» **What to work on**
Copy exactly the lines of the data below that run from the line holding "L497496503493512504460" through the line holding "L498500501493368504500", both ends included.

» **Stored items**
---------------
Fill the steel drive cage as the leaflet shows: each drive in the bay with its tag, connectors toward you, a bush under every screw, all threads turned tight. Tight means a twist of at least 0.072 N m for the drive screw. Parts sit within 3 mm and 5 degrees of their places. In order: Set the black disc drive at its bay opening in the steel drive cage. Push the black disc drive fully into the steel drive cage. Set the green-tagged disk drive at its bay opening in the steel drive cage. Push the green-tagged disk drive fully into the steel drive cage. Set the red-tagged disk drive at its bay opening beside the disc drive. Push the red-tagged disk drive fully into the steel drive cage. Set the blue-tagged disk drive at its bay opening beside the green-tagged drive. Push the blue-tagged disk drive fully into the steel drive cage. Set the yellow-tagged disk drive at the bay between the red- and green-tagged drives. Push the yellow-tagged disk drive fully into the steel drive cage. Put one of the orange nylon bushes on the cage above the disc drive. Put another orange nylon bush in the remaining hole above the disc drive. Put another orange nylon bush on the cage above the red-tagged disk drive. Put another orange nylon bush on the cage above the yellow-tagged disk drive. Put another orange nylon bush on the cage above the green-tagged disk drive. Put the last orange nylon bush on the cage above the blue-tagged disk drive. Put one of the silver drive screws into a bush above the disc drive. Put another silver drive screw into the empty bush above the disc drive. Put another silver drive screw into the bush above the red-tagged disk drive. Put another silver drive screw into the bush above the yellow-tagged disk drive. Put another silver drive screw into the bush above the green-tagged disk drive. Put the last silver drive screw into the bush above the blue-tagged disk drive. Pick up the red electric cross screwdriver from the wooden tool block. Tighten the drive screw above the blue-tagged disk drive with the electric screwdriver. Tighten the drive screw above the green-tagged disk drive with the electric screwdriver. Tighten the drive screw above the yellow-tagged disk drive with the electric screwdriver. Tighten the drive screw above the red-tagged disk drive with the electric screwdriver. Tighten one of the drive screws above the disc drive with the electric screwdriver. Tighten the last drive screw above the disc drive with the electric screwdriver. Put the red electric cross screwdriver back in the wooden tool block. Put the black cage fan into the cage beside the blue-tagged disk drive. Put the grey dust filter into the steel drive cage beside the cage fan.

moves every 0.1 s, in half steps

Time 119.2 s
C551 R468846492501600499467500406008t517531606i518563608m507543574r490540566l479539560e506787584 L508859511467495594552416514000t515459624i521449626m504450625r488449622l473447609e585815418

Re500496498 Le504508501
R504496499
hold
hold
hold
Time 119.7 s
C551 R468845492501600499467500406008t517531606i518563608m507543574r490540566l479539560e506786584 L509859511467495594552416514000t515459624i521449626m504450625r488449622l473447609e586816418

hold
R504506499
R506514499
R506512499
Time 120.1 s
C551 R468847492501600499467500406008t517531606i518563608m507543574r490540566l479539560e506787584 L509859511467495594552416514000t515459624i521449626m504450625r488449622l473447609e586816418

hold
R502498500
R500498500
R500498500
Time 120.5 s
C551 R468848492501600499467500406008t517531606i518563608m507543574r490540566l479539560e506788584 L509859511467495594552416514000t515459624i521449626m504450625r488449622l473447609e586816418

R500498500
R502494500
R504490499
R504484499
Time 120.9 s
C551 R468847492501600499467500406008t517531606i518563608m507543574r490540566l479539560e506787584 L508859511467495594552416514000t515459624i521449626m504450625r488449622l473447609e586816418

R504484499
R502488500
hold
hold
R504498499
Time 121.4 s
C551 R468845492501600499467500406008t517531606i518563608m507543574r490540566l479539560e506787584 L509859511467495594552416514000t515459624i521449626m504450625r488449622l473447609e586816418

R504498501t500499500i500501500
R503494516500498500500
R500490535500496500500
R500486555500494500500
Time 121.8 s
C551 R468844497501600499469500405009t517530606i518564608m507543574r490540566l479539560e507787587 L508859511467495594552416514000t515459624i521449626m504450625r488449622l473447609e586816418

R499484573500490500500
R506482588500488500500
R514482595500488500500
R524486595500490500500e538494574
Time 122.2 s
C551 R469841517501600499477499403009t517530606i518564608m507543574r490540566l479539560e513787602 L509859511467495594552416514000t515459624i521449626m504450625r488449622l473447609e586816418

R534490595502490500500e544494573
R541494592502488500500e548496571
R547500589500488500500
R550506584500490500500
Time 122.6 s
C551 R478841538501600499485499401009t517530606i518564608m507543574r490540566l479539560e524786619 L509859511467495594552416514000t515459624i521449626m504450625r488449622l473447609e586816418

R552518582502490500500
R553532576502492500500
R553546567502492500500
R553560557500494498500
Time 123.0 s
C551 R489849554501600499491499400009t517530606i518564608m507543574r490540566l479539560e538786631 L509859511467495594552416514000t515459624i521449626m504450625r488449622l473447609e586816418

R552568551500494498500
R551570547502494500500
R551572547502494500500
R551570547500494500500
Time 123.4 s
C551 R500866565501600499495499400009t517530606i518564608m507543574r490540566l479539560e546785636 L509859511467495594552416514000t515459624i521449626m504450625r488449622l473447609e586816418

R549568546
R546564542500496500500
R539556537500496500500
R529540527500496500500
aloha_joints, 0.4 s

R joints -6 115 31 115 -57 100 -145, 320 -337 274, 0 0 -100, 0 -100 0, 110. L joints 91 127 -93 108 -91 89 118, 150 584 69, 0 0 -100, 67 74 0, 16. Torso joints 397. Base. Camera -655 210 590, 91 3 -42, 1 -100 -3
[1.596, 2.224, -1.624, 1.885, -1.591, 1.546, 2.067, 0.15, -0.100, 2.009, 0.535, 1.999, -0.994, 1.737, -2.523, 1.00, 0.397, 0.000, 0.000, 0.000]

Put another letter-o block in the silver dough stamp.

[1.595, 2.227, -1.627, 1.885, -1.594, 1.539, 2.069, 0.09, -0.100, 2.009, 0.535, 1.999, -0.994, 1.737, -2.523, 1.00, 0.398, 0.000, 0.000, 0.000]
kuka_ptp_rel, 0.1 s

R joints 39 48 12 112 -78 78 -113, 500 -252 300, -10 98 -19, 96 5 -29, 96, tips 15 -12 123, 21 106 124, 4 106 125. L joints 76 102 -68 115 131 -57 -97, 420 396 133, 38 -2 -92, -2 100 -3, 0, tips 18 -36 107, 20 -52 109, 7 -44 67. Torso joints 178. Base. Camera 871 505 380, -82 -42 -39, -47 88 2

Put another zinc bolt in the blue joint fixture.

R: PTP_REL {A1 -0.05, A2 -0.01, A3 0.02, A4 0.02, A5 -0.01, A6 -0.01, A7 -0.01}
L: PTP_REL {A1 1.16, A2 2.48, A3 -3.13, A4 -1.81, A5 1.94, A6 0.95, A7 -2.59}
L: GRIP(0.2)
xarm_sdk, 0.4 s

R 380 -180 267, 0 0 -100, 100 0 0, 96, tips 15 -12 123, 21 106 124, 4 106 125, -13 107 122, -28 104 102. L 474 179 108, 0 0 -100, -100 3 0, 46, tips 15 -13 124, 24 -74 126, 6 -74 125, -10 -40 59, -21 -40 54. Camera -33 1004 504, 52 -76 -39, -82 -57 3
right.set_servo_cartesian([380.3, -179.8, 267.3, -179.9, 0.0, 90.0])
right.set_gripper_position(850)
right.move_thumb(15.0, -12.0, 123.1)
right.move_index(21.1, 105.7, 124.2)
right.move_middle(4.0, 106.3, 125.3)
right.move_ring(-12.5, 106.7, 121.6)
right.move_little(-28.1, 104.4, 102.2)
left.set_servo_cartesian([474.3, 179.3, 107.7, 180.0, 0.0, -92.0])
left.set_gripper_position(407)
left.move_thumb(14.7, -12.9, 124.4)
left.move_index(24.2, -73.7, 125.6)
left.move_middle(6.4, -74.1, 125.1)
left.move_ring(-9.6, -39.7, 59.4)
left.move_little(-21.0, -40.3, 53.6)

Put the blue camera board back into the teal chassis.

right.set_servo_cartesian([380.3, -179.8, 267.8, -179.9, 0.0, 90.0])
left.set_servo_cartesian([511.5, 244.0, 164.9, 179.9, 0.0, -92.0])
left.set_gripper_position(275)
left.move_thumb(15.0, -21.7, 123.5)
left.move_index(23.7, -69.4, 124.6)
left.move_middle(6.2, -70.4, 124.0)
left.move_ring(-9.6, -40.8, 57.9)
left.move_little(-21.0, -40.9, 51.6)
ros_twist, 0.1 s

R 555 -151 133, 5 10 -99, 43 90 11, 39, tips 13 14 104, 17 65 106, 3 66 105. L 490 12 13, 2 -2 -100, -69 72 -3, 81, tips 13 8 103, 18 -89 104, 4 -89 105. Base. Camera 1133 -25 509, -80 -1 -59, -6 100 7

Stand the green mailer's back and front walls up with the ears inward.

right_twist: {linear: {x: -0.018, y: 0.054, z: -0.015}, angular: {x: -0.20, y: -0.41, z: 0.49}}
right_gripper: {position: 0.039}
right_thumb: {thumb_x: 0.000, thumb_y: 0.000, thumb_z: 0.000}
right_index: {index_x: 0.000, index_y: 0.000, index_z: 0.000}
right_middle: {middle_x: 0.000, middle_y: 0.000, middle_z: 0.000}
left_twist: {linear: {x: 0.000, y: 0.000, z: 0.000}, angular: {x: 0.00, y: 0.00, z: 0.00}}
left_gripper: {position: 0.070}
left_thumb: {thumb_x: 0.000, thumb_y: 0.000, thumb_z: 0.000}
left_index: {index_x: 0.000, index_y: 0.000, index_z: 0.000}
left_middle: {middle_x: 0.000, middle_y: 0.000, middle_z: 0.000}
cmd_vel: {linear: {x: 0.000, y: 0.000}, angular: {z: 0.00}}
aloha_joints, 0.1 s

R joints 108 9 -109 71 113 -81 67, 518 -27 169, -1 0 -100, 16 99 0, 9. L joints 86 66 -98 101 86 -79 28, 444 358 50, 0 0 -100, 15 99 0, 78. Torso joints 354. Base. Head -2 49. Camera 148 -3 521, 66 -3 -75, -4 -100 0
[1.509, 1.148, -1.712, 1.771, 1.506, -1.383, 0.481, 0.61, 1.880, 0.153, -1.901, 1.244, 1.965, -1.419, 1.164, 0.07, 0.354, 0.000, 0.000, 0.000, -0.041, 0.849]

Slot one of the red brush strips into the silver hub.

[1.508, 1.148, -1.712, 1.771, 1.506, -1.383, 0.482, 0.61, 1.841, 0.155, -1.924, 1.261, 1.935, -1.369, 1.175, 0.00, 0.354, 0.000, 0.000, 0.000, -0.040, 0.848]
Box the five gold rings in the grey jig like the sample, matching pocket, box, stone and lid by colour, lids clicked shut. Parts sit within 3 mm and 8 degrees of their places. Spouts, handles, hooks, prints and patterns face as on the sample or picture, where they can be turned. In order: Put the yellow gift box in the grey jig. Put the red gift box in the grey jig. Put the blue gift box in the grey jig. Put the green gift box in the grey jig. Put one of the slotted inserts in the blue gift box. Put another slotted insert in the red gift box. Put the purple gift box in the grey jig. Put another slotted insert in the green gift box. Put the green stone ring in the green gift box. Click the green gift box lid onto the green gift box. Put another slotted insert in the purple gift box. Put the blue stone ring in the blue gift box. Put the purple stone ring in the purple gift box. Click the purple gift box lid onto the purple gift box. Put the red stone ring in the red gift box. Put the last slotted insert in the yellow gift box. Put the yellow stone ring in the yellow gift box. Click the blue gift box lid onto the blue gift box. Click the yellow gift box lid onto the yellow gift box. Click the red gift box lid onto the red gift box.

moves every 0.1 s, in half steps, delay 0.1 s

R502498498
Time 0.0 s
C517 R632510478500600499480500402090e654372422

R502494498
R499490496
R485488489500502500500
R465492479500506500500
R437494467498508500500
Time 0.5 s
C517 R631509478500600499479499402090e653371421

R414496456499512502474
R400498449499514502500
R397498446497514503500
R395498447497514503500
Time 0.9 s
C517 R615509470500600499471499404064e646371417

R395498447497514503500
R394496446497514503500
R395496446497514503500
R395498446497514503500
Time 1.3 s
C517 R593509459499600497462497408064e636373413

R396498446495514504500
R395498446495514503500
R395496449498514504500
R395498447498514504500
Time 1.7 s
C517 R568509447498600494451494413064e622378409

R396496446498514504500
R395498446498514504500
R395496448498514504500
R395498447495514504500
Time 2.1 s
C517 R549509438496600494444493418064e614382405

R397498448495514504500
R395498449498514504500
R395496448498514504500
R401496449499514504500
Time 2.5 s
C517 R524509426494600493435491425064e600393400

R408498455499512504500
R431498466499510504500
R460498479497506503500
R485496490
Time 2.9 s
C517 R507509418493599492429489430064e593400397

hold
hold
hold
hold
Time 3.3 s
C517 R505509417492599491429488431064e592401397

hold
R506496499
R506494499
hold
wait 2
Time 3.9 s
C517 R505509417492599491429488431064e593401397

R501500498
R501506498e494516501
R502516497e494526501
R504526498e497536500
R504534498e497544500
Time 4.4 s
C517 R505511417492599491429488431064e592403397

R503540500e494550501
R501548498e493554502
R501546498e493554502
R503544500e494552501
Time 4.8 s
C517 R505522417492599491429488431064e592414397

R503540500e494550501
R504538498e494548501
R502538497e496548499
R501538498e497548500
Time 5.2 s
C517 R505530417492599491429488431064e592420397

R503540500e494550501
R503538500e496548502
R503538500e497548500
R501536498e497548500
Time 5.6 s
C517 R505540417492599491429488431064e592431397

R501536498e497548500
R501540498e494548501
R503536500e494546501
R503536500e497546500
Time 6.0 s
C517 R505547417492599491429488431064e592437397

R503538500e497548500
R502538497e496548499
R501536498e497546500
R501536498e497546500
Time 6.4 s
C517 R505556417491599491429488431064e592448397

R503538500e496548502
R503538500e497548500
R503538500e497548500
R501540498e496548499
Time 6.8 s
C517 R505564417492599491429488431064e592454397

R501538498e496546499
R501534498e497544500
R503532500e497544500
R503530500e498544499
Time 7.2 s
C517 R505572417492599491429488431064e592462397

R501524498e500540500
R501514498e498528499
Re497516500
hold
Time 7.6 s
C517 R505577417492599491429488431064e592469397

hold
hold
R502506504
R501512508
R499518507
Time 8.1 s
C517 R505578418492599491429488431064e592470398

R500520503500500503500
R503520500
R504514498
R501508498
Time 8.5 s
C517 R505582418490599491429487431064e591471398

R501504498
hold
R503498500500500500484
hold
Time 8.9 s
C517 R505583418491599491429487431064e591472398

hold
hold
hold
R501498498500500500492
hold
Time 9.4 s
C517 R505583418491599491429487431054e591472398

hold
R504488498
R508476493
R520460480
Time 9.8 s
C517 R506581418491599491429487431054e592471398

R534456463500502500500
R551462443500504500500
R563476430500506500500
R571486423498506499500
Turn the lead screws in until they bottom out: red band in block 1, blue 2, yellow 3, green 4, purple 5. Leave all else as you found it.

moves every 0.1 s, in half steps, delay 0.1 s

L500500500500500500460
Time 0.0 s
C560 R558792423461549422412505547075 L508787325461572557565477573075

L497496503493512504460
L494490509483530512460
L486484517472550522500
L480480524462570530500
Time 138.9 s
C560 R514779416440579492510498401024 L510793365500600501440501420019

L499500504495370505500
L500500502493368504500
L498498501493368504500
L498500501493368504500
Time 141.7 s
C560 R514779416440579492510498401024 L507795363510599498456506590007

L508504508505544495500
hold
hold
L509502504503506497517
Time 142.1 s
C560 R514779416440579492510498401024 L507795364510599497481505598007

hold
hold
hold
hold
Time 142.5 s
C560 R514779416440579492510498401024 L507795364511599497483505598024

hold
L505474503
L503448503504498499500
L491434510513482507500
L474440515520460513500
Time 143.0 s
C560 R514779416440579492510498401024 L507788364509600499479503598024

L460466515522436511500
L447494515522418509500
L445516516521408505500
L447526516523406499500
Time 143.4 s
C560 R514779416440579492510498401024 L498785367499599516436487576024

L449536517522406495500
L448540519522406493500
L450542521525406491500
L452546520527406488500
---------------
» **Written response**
L497496503493512504460
L494490509483530512460
L486484517472550522500
L480480524462570530500
Time 138.9 s
C560 R514779416440579492510498401024 L510793365500600501440501420019

L499500504495370505500
L500500502493368504500
L498498501493368504500
L498500501493368504500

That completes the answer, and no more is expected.